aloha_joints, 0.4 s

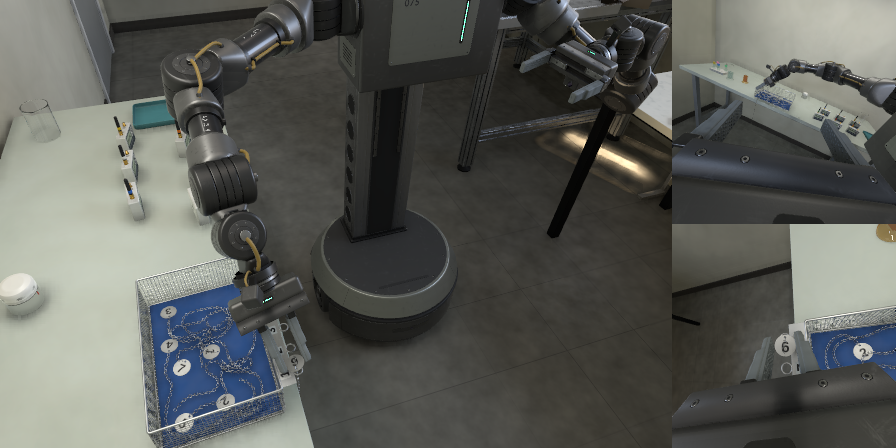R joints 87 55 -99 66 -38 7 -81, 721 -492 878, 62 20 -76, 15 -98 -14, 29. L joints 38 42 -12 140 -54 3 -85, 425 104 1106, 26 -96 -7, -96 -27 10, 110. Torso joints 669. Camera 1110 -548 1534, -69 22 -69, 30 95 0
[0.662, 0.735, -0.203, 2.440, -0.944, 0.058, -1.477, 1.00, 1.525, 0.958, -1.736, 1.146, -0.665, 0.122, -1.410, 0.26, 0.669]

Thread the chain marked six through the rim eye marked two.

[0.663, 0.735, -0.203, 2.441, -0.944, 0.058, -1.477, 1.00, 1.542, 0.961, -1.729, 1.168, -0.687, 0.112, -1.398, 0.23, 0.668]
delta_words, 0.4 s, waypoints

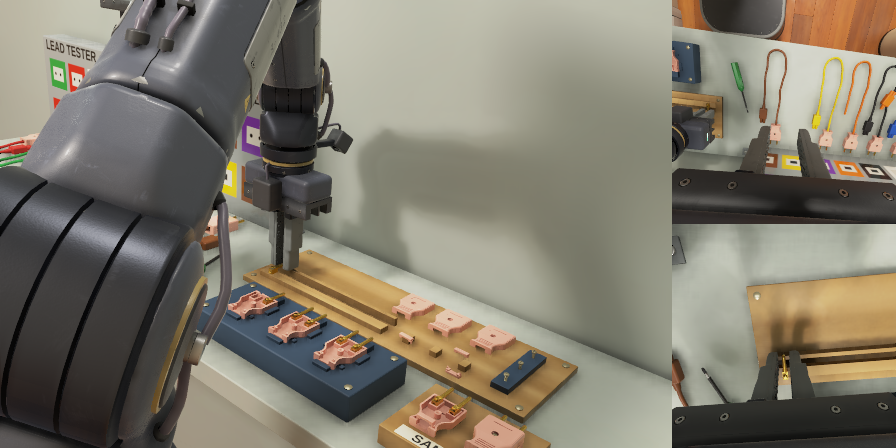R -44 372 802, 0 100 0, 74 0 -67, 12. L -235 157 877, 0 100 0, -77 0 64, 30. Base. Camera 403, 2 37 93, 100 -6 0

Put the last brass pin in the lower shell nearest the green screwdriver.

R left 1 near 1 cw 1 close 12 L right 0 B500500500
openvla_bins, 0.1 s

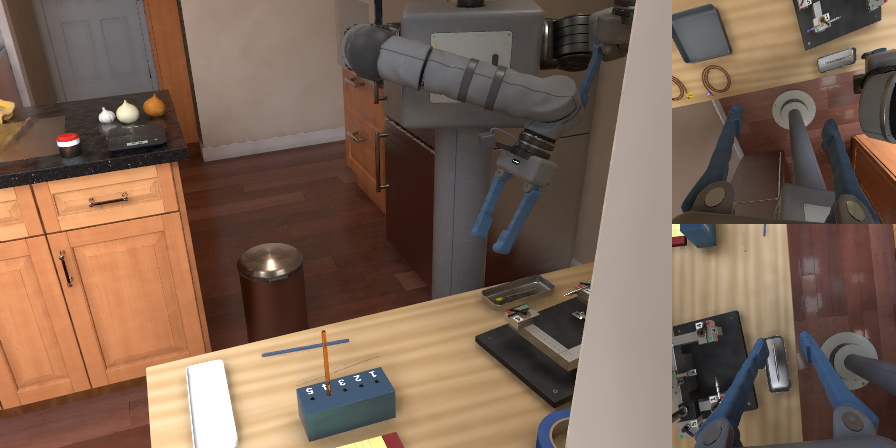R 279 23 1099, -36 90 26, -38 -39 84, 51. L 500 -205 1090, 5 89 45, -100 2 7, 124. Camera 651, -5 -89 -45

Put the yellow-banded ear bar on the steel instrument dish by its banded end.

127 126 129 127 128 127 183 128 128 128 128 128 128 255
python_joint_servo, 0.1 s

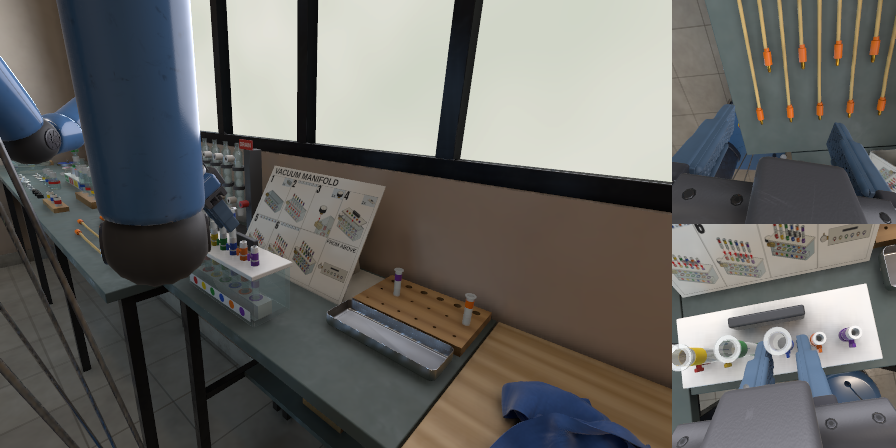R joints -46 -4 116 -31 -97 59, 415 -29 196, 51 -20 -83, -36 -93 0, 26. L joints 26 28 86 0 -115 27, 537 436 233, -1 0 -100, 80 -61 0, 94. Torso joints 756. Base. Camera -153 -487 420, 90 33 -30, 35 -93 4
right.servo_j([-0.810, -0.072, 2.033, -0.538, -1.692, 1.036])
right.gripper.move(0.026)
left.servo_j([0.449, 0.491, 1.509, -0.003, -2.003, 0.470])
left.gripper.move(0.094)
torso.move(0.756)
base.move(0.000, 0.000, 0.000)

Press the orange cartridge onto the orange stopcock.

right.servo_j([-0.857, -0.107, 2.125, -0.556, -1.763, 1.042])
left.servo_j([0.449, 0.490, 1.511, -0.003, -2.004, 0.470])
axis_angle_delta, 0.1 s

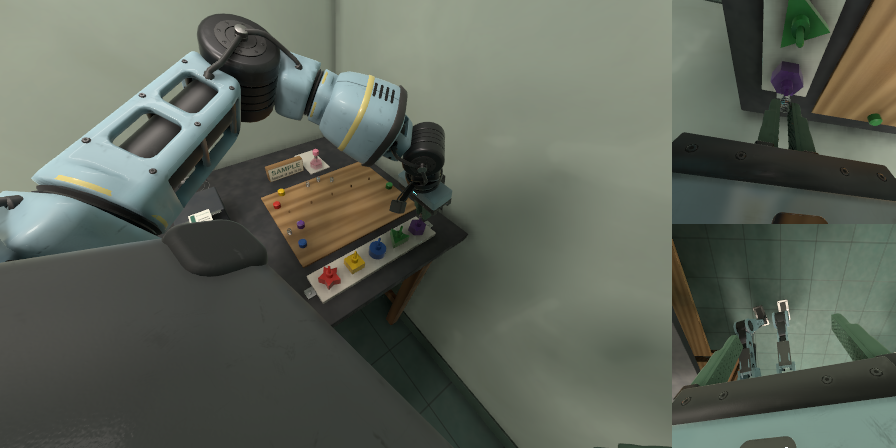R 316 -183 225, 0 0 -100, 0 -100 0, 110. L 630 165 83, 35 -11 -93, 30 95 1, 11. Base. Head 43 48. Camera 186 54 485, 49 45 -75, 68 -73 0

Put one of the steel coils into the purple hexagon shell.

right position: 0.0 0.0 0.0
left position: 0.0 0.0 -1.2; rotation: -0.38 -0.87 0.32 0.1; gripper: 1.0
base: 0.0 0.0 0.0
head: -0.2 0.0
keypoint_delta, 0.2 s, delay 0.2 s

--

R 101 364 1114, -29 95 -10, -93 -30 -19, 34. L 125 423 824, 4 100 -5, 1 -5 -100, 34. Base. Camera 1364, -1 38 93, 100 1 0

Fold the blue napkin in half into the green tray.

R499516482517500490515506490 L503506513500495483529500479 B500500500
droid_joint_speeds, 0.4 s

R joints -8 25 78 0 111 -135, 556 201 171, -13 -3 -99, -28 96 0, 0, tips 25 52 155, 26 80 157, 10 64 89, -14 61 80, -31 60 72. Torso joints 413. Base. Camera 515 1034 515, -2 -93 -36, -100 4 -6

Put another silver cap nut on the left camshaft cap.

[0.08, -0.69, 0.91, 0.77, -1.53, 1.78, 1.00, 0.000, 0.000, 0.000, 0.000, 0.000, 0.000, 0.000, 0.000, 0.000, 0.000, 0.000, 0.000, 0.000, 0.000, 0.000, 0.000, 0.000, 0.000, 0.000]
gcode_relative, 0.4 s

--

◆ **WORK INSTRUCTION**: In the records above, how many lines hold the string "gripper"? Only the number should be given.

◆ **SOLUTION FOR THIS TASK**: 3